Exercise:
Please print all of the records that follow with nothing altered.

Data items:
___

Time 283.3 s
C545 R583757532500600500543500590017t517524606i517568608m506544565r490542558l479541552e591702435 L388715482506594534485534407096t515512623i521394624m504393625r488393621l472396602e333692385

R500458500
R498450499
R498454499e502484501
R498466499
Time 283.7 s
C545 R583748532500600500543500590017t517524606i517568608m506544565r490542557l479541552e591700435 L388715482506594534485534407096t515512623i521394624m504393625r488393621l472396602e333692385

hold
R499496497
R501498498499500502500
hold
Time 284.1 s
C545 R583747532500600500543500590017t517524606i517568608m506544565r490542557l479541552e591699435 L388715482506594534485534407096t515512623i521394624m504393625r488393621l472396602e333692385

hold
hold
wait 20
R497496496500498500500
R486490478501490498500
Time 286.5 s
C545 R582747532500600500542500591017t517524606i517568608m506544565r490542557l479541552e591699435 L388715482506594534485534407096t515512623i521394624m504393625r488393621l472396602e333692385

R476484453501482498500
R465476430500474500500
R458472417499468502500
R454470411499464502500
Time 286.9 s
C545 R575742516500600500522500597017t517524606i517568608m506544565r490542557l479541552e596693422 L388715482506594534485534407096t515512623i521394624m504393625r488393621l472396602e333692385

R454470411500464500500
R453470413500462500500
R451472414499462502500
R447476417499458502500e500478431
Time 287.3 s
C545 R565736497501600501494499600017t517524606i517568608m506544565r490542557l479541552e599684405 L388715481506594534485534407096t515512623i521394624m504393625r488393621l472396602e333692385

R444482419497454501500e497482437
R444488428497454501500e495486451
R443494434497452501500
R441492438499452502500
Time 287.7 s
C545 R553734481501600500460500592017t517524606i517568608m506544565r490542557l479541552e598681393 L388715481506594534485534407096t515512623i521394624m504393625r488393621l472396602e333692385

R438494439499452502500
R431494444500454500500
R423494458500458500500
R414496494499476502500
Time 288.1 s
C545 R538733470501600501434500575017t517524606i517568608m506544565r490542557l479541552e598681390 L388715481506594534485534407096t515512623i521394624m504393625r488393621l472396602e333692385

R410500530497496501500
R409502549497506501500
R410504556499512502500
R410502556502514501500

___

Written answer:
Time 283.3 s
C545 R583757532500600500543500590017t517524606i517568608m506544565r490542558l479541552e591702435 L388715482506594534485534407096t515512623i521394624m504393625r488393621l472396602e333692385

R500458500
R498450499
R498454499e502484501
R498466499
Time 283.7 s
C545 R583748532500600500543500590017t517524606i517568608m506544565r490542557l479541552e591700435 L388715482506594534485534407096t515512623i521394624m504393625r488393621l472396602e333692385

hold
R499496497
R501498498499500502500
hold
Time 284.1 s
C545 R583747532500600500543500590017t517524606i517568608m506544565r490542557l479541552e591699435 L388715482506594534485534407096t515512623i521394624m504393625r488393621l472396602e333692385

hold
hold
wait 20
R497496496500498500500
R486490478501490498500
Time 286.5 s
C545 R582747532500600500542500591017t517524606i517568608m506544565r490542557l479541552e591699435 L388715482506594534485534407096t515512623i521394624m504393625r488393621l472396602e333692385

R476484453501482498500
R465476430500474500500
R458472417499468502500
R454470411499464502500
Time 286.9 s
C545 R575742516500600500522500597017t517524606i517568608m506544565r490542557l479541552e596693422 L388715482506594534485534407096t515512623i521394624m504393625r488393621l472396602e333692385

R454470411500464500500
R453470413500462500500
R451472414499462502500
R447476417499458502500e500478431
Time 287.3 s
C545 R565736497501600501494499600017t517524606i517568608m506544565r490542557l479541552e599684405 L388715481506594534485534407096t515512623i521394624m504393625r488393621l472396602e333692385

R444482419497454501500e497482437
R444488428497454501500e495486451
R443494434497452501500
R441492438499452502500
Time 287.7 s
C545 R553734481501600500460500592017t517524606i517568608m506544565r490542557l479541552e598681393 L388715481506594534485534407096t515512623i521394624m504393625r488393621l472396602e333692385

R438494439499452502500
R431494444500454500500
R423494458500458500500
R414496494499476502500
Time 288.1 s
C545 R538733470501600501434500575017t517524606i517568608m506544565r490542557l479541552e598681390 L388715481506594534485534407096t515512623i521394624m504393625r488393621l472396602e333692385

R410500530497496501500
R409502549497506501500
R410504556499512502500
R410502556502514501500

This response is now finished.